Abscam and 'American Hustle' have Baltimore lineage

1970s FBI corruption sting in city pre-dated operation that is basis of motion picture

American Hustle

Richie Dimaso (Bradley Cooper, left) and Irving Rosenfeld (Christian Bale) talk in a gallery at the Frick Museum in Columbia Pictures' "American Hustle." (Columbia Pictures Photo / April 22, 2013)

The 1970s corruption investigation known as Abscam, celebrated in "American Hustle," one of the holiday season's hottest movies, had its roots in Baltimore. It was in Charm City that the FBI tested the sting-style operation that marked Abscam as a particularly theatrical and effective form of undercover investigation. Baltimore FBI agents later trained those who carried out the Abscam sting.

Abscam famously featured FBI agents posing as Arab sheiks, along with an accomplished con artist (played by Christian Bale in "American Hustle") who helped the feds set up the operation that led to the bribery convictions of six U.S. representatives and one senator, along with numerous local officials in New Jersey and Pennsylvania.

But the FBI's experiment in this type of operation started on a smaller scale in Baltimore in 1975, three years before Abscam's launch, when two FBI agents employed an admitted con man to lead them into the realm of city politics and public works contracts.

The hustler was a native Baltimorean named Salvatore Spinnato.

In the early 1970s, Spinnato had talked people into investing in a line of cologne called Roman Leather, a line of shampoo called Shampoo and Curl, and a shrimp farm in El Salvador. The farm was supposed to produce giant shrimp marketed under the brand name "Beast In A Basket."

Never happened, of course.

Unhappy investors complained to authorities in Maryland. Some went to the FBI. That's when Spinnato first appeared on the bureau's local radar.

Spinnato fancied himself a "great impostor," inspired by Tony Curtis' character in a 1961 movie by that title. At different times, Spinnato had presented himself as a seminarian, a brain surgeon, a nurse and a respiratory therapist. He claimed to be a Vietnam veteran and a Navy SEAL.

The FBI found his acting talents useful in 1975 and 1976.

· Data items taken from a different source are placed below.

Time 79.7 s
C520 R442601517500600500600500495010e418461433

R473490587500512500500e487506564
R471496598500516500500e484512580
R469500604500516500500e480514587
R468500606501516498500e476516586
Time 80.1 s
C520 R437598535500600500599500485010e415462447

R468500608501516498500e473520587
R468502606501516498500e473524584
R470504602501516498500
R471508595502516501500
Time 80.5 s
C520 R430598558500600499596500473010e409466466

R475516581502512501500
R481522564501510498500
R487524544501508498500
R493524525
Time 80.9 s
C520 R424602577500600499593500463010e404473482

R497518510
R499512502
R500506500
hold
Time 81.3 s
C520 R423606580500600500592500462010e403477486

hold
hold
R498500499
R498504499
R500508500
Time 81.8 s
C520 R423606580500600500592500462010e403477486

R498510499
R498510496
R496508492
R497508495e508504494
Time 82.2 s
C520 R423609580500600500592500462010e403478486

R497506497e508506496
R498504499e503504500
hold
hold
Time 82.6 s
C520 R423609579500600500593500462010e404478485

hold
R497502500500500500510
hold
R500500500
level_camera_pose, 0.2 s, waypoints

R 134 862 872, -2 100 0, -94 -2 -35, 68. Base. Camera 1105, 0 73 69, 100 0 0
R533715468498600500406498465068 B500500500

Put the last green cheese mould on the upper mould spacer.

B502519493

Some historical perspective:

By the mid-1970s, the bureau's regional office, the Internal Revenue Service and the U.S. attorney in Baltimore had been on a roll, securing corruption convictions of the Baltimore County executive and the Anne Arundel County executive as well as the no-contest plea and resignation of Spiro T. Agnew, the former Maryland governor who had served for nearly five years as Richard Nixon's vice president.

In addition, federal prosecutors had launched an investigation into the questionable activities of Agnew's successor as governor, Marvin Mandel, and his associates.

In the midst of all that, a team of federal agents trained their eyes on Baltimore City Hall and Mayor William Donald Schaefer's administration, which had somehow avoided any corruption taint until that point.

The feds devised an Abscam-like scheme before anyone had heard of Abscam.

With Spinnato as their partner, two agents, Dudley F.B. "Butch" Hodgson and Ron Miller, set up a company that specialized in cleaning masonry, specifically exterior brick. They had an office on York Road in the Govans section of North Baltimore. They had a truck and cleaning equipment. They were bonded to perform the work.

They operated as MCC, for Municipal Chemical Corp.

The idea was simple: Spinnato and the agents would pose as contractors and submit bids for city contracts — mainly, to clean the exteriors of city schools and other municipal buildings. Being new to the bidding scene, the agents wanted to see whether any city officials would seek bribes in return for favoritism in the process.

The agents ended up being squeezed for thousands of dollars by a state delegate from Southeast Baltimore and a public works employee, both of whom were later convicted of extortion in federal court.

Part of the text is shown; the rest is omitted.